The determination of which modules are compatible with one another in terms of layering and sequential progression is mostly addressed during the structural mapping process as the voices and parameters within a work provide crucial information as to how modules are grouped together. Generally, modules from all voices are designed to be heard simultaneously, while the variations in states of a parameter dictate which modules will follow one another. However, the sequential progression of modules belonging to a single parameter state may be authored such that this progression is random or follows a specific pattern. Sum allows the progression of modules belonging to a single parameter state to be random, whereas in Shifting Patterns, which includes multiple parameters per voice, each combination of parameter states will result in one specific module being played. These approaches result in works that are fundamentally different in their operation.

Synchronisation determines how modules from each voice do or do not follow a common metric pulse. This can occur in one of three ways:

  • Voices are synchronised to a common metre and tempo. Meaning modules share the same meter and tempo so that the timing and phrasing of musical material remains predictable and consistent.

  • Voices are synchronised only in tempo. Modules may vary in metre but play in time to a common pulse. This can result in interesting polymetric relationships between modules. This is utilised throughout Shifting Patterns in which the metre of different voices can be freely altered.

  • Voices are not synchronised. Generally expected when modules have no discernible metric identity. This can be observed throughout Sum as modules are absent of any tempo or metre and may overlap freely with other modules.

Considerations regarding synchronisation will generally concern the overall rhythmic style of a work. Depending on how matters of tempo and meter are approached, musical results are likely to greatly vary.

3.3.3. Relinquishing structural decision-making

The process of structurally mapping a modular work and specifying the intricacies of how modules interact frames the overall process by which such a work operates along with the musical result. The degree of freedom of interaction between modules, and the extent of voices and parameters present, establishes the conditions in which a modular composition may structurally develop and transform. The process of setting these conditions is the process of relinquishing decisions regarding a work’s structure. It must then be considered whether these decisions are being relinquished to the system itself, the audience, or other external or environmental forces, though this will highly depend on the context of how the work is intended to be experienced or shared. For instance, alterations to parameter states and the sequencing of modules could be relinquished to the system itself, whether that be by letting these alterations happen at random or according to an algorithmic process such as a Markov model. Alternatively, these decisions could be relinquished to the audience by providing a graphic user interface that allows them to directly change parameters or select which modules are heard as is the case for the works outlined in the following section. There is also the possibility of binding parameters and sequential progressions to forces beyond the system but not to direct human decision such as environmental or contextual factors.

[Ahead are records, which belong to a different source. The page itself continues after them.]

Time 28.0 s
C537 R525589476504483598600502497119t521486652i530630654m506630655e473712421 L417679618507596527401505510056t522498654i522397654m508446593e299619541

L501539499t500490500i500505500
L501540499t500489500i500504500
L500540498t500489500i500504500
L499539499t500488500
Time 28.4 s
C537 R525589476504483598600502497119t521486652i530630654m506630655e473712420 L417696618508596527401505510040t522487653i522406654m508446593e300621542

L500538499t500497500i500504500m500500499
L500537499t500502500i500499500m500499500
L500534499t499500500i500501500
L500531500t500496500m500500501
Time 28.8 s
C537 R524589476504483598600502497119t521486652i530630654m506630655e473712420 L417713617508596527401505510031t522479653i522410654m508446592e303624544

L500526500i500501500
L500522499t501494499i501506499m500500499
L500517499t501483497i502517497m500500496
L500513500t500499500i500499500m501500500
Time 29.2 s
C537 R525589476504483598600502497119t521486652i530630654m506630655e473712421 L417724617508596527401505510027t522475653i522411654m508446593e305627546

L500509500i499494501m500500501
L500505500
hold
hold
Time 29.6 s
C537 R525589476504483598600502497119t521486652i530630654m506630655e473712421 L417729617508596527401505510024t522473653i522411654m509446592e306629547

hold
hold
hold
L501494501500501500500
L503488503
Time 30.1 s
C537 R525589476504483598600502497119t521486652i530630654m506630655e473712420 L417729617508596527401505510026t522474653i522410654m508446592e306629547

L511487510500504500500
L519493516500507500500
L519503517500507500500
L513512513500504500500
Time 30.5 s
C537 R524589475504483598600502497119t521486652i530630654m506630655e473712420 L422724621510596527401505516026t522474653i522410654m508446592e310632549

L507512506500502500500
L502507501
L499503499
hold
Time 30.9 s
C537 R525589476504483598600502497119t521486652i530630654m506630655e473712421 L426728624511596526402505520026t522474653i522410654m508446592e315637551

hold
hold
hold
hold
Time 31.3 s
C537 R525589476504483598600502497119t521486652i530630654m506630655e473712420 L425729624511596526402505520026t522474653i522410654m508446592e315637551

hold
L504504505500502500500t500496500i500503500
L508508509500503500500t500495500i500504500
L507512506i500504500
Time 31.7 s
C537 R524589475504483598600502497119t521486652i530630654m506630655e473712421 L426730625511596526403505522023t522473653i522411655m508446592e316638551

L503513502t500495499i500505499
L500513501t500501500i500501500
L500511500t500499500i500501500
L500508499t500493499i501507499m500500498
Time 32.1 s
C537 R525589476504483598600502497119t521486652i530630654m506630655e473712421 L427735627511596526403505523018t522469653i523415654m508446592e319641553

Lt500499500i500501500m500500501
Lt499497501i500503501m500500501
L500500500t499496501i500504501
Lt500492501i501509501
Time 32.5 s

Ultimately, the chosen method of relinquishing control over a modular composition’s structure shapes the listener’s experience, offering a unique interplay between predetermined musical elements and dynamic variability. By embracing the potential of modularity, and indeed structural plasticity, composers can craft musical works that embody alterability and reflect both the technology and the creativity driving them.

4. Original Works

This section overviews two original musical works created using the modular compositional approach: Sum and Shifting Patterns. Each was created with the primary goal of understanding the creative implications of composing music as rearrangeable modular components. As such, their systems currently exist in a state that requires direct user interaction via a GUI to make structural decisions for testing purposes as well as to understand how audiences might be able to engage with such a work. Nonetheless, each work showcases alternate creative avenues afforded by the overall approach of modular composition.

The composition and rendering of modules was done within Cubase Pro 11, and the programming of each work’s system was conducted using the audio middleware program Wwise, from which the Unity game engine was used to create the user interface.

4.1. Sum

Sum Footnote 2 seeks to showcase variable structural progression in terms of both harmony and textural density. The work comprises three voices each representing alternate musical textures conceptualised as spatial perspectives (e.g., background, midground and foreground; Figure 2). Voices and their respective modules are distinct in their instrumental arrangement, with the overall instrumentation similar to that of a chamber orchestra. Further, modules from both the background and the midground voice contain submodules associated with different instrument groups. These submodules are programmed to have a 50% probability of being heard when the module is played, meaning the instrumental arrangement of a single module can vary slightly. The audio content of modules in this case include a mix of virtual instruments, covering many of the string and wind sounds, as well as some live recorded acoustic guitar and violin.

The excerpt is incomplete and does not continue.